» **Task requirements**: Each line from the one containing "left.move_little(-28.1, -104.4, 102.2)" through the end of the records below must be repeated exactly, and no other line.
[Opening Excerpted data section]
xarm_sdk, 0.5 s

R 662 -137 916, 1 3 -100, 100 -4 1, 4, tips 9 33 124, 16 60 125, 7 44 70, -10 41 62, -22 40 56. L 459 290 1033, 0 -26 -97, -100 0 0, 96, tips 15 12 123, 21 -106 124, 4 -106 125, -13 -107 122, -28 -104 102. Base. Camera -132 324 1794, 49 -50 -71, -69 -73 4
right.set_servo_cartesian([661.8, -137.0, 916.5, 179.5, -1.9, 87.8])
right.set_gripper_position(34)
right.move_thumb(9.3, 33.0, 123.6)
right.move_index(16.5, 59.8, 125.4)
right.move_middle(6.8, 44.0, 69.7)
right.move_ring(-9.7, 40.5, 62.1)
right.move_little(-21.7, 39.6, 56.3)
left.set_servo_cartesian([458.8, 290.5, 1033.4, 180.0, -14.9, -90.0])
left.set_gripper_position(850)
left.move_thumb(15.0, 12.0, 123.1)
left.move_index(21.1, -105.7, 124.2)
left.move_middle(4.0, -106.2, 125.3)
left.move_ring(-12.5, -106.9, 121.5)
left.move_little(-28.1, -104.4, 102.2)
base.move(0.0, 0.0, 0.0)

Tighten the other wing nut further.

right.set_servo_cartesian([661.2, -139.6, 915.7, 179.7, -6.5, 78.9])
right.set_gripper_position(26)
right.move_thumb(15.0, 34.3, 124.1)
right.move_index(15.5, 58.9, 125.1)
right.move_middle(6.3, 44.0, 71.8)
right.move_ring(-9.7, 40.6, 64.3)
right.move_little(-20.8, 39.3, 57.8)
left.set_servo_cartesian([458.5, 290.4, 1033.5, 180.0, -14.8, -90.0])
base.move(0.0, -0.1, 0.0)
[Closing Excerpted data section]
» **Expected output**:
left.move_little(-28.1, -104.4, 102.2)
base.move(0.0, 0.0, 0.0)

Tighten the other wing nut further.

right.set_servo_cartesian([661.2, -139.6, 915.7, 179.7, -6.5, 78.9])
right.set_gripper_position(26)
right.move_thumb(15.0, 34.3, 124.1)
right.move_index(15.5, 58.9, 125.1)
right.move_middle(6.3, 44.0, 71.8)
right.move_ring(-9.7, 40.6, 64.3)
right.move_little(-20.8, 39.3, 57.8)
left.set_servo_cartesian([458.5, 290.4, 1033.5, 180.0, -14.8, -90.0])
base.move(0.0, -0.1, 0.0)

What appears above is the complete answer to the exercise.